Previously we didn't monitor this on a regular basis but after moving a lot of data the cluster basically crashed.  The pool metadata use got to 98% and as far as our ESX hosts were concerned the disks were all full even though there was terabytes of space available.  Our servers stopped in their tracks until Tegile got the meta cleaned up which took only minutes to do but had us down for a few hours.

With ZFS it seems that this metadata is the equivalent of the file allocation table on NTFS or FAT.  I'm no Solaris expert but these things are making me learn a lot, and fast.

To avoid this in the future I retooled my replication report to detail the pool stats.  I plan to run this as a scheduled task three times a week.  The script is below, perhaps it can help someone else to keep their system healthy.

Make sure to create the config file and place it in the folder with the script.  You'll need PowerShell v5 and the PoshSSH module for this to work.

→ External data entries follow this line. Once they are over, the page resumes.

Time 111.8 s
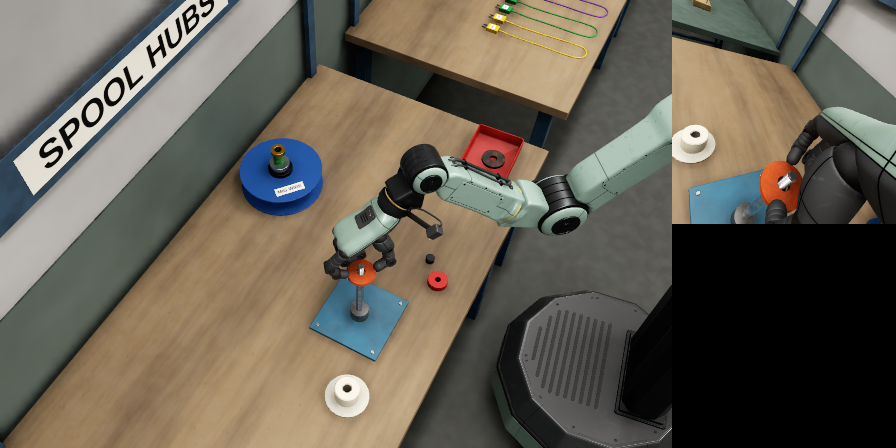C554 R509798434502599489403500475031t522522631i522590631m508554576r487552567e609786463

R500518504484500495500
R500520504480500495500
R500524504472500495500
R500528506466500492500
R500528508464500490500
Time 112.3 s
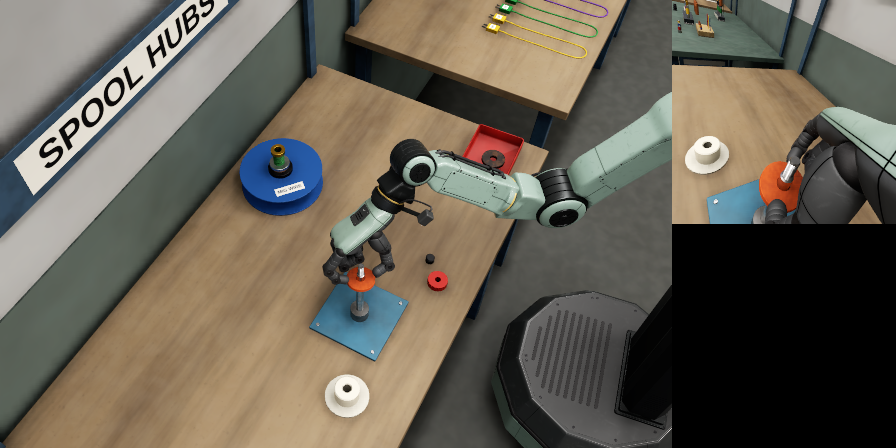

A minor update...  Added separate triggers for pool and meta use.
Another updaye... Fixed error related to leading zero on meta used.

<#==============================================================================
         File Name : ZebiDiskHealthReport.ps1
   Original Author : Kenneth C. Mazie (kcmjr @ kcmjr.com)
                   :
       Description : This script will query multiple Tegile Zebi Controllers,
                   : parse the output from "zpool list", and email a report.
                   :
         Arguments : Named commandline parameters:  (all are optional)
                   :   "-console" - Displays console output during run.
                   :   "-debug" - Switches email recipient.
                   :
             Notes : Settings are loaded from an XML file located in the script folder.
                   : See the end of the script for config file example.
                           :
      Requirements : Requires PS v5.  Requires Posh-SSH module.           
                   : 
          Warnings : Make absolutely sure the proper user is in the confix file AND on each Zebi
                   :  as well as is listed in the sshd_config file on the zebi.
                   :
             Legal : Public Domain. Modify and redistribute freely. No rights reserved.
                   : SCRIPT PROVIDED "AS IS" WITHOUT WARRANTIES OR GUARANTEES OF
                   : ANY KIND. USE AT YOUR OWN RISK. NO TECHNICAL SUPPORT PROVIDED.
                   :
           Credits : Code snippets and/or ideas came from many sources around the web.
                   :
    Last Update by : Kenneth C. Mazie (email kcmjr AT kcmjr.com for comments or to report bugs)
   Version History : v1.0 - 02-03-16 - Original
    Change History : v1.1 - 02-14-17 - Retooled from Zebi replication report script.
                   : v1.2 - 02-24-17 – Added separate triggers for pool and meta use.
                   : v1.3 - 03-02-17 - Fixed error caused by meta free less than 10 without leading zero.
                   :
#===============================================================================#>
#requires -version 5.0

Param (
      [bool]$Debug = $false,
      [bool]$Console = $false
)

clear-host

#--[ Store all the start up variables so you can clean up when the script finishes. ]--
if ($startupvariables) { try {Remove-Variable -Name startupvariables  -Scope Global -ErrorAction SilentlyContinue } catch { } }
New-Variable -force -name startupVariables -value ( Get-Variable | ForEach-Object { $_.Name } )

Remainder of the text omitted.